Огерну было неудобно отказываться, поэтому он поднял кружку и опрокинул ее в рот, но при этом гораздо больше пролил на подбородок и грудь. Поставив кружку на стол, Огерн огорченно воскликнул:
— Какой же я безрукий! Вы уж меня простите, добрый господин!
— Да ничего такого, не переживай, — дружелюбно усмехнулся старик, а возле Огерна словно ниоткуда возникала женщина, отерла ему подбородок и, пожалуй, чуть дольше, чем нужно, промокала ему грудь. — Все мы ближе к вечеру становимся неуклюжими.
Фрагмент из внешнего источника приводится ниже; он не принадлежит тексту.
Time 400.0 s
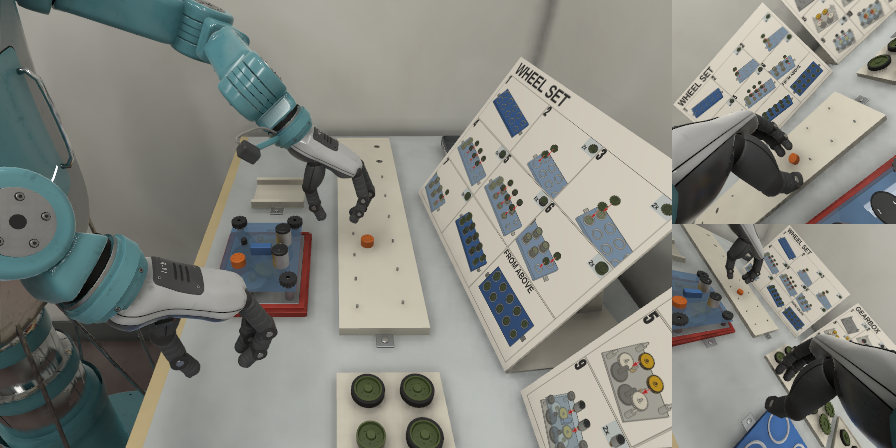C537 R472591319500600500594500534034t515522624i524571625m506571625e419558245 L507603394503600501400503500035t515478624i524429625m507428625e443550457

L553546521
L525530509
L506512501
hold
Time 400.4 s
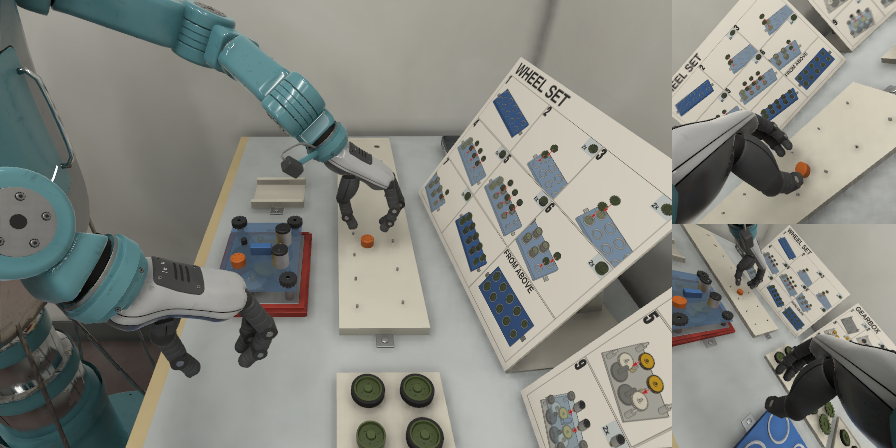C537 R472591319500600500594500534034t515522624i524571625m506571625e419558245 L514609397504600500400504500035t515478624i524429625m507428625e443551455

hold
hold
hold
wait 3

Она одарила Огерна похотливой улыбкой. Он улыбнулся в ответ и, осмотревшись, заметил, что почти все жители деревни уже изрядно пьяны и перемазаны свиным жиром. Поначалу Огерн решил, что тут дело в дурных манерах, а потом догадался, что и это тоже часть ритуала.
Как только трапеза завершилась, снова загремели барабаны и в круг опять вышли танцоры. Только теперь их движения стали медленными, более плавными, мужчины и женщины касались друг друга бедрами, обнимались, нежничали. Огерн почувствовал легкое опьянение, хотя пива выпил совсем немного, и теперь понимал, почему танцоры утратили былую резвость. Однако когда барабаны забили быстрее, быстрее задвигались и танцоры. Они стали еще теснее прижиматься друг к другу — то бедрами, то всем телом. Улыбки застывали на их лицах. Огерну стало страшно смотреть на танцующих, и он поражался, как они еще держатся на ногах.
И вдруг, резко и неожиданно, барабаны умолкли и прогремел огромный гонг. Танцоров как ветром сдуло из круга. Они встали по краям, тяжело дыша. Их сияющие глаза были устремлены к середине круга.
Тут вперед вышли две девушки, с ног до головы одетые в наряды из цветов. С ними в обнимку шел Лукойо. На полуэльфе ничего не было, кроме килта и цветочных венков. Взглянув на Лукойо, Огерн понял: его друг пил и ел ничуть не меньше жителей деревни, а судя по затуманенному взору полуэльфа, можно было предположить, что он танцевал до упаду — вот только скорее всего вдалеке от посторонних глаз.
Но вот барабаны забили снова — медленно, рокочуще, и девушки отступили, оставив Лукойо одного. Он весьма выразительно покачивался, но упасть не упал — возле него почти мгновенно очутилась еще одна девушка, также окутанная цветочным одеянием. Она пританцовывала, притопывала ногами, покачивала бедрами, хлопала в ладоши, подняв руки выше головы, улыбалась. Ее широко открытые глаза призывно блестели.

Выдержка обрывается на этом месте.